Node.js on the Road is an event series aimed at sharing Node.js production user stories with the broader community. Watch for key learnings, benefits, and patterns around deploying Node.js.
Roberto Masiero SVP
ADP Innovation Labs
Thank you guys, thanks for having ADP here. I do have a Twitter handle in the slide, it was not there, it's mostly because they don't use Node yet, so I'm kind of boycotting Twitter. I'm kidding. So I get a little bit about ADP, ADP is not the security company, it's the payroll company, human capital management; about a $12 billion company all over the world. We run one in five private sector employee payrolls in US, one-in-ten in the world, so pretty big company and ADP Innovation Lab is idea that we kind of pitched to our CIO about three, three and a half years ago to start a small department within ADP to do a little more ideation, research, and come up with new stuff that we can then plug in to our core products, starting with a small group in our headquarters as Bryan said we opened a nice facility here in Chelsea and we were up to like 85 engineers there. About myself you see the accent from Brazil, World Cup coming one month, excited.

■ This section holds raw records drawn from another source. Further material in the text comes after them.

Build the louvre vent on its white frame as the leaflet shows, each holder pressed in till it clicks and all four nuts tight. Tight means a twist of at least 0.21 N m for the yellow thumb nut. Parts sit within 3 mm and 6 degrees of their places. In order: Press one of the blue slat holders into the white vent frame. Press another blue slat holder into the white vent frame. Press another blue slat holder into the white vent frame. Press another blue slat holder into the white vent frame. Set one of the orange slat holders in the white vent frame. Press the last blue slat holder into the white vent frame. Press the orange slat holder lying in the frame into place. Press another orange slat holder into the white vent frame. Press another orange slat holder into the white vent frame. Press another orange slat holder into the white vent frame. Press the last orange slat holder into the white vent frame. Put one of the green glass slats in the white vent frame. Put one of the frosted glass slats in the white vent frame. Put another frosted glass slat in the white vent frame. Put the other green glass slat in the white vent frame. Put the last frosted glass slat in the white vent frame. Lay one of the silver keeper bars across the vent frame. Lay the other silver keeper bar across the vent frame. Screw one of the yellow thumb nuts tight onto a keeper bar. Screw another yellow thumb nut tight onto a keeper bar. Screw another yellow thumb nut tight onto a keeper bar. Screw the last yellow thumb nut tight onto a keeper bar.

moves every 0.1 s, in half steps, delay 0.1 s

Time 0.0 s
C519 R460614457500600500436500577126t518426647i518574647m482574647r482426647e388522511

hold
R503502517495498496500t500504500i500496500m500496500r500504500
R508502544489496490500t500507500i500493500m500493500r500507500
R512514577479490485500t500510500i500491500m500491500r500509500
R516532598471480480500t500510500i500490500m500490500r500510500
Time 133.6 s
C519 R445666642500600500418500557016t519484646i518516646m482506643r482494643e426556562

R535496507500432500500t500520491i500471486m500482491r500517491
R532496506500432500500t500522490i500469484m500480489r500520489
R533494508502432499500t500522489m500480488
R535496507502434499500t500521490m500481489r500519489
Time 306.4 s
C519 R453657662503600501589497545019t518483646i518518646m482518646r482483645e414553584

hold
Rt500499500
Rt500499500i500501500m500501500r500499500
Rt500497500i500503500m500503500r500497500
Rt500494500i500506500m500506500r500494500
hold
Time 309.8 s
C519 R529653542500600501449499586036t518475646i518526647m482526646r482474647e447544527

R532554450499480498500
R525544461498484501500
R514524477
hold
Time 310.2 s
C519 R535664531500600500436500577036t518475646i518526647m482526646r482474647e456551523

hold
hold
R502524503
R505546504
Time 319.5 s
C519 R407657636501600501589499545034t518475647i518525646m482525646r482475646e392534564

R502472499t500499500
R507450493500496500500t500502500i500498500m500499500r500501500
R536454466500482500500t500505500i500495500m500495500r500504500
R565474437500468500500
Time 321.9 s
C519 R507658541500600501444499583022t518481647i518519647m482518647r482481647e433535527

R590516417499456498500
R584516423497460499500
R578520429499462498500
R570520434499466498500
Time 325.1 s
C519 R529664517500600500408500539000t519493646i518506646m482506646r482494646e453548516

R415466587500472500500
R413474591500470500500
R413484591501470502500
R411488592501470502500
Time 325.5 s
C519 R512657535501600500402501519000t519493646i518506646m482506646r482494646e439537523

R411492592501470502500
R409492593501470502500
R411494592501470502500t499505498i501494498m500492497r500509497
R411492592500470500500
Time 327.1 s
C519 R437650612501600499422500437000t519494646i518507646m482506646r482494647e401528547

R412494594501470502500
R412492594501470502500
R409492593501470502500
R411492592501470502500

Again, moved here about 11 years ago. About to go back after this winter on the East Coast, it sucks. But again I'm very happy to be at ADP I was acquired back in Brazil, obviously not for enough money I'm still there, but I'm very happy to be the lead of ADP Innovation Labs, and that's my twitter handle there.
So we started the lab, the first project we run in the lab was mobile right? We started mobile back in the days, this is three years ago, Node I don't think it was ready, really for us, so we ended up going PHP. We pump a lot of HTML out of the server. It's funny because on those days you remember those things they called Blackberries?
I'm not kidding. So but right after mobile, right, which is very successful, we embark on another project which is called Semantic Search, and on that one what we wanted to do is to create a search engine that would cross all the objects of ADP, and we have a lot of objects at ADP right? HCM, and payroll is a complicated thing, and we do like benefits, and time, and retirement, and FSA, the whole benefit ACA that Obama is going through, so really complicated stuff, and we needed a search engine that will go across all those objects right?
And we wanted to do even more, right? So we said why not instead of just looking at nouns, we do verbs as well, right? So when we make the search the navigation mode for ADP, so we said, you know what, if I can understand the predicate, and understand that there's a verb there, and I can relate that to an object or a noun, why don't I just say hire John, and the thing just magically go hire them John, right?
So we started writing that project, and it was pretty cool, right? So we said let's not do an LP, let's just do metadata, right? Let's allow to search a noun and object, you can see an example there, I see hire, I see that, I then see all, there's a object related to hire as a candidate. Do I have a candidate with the name John? Go, right?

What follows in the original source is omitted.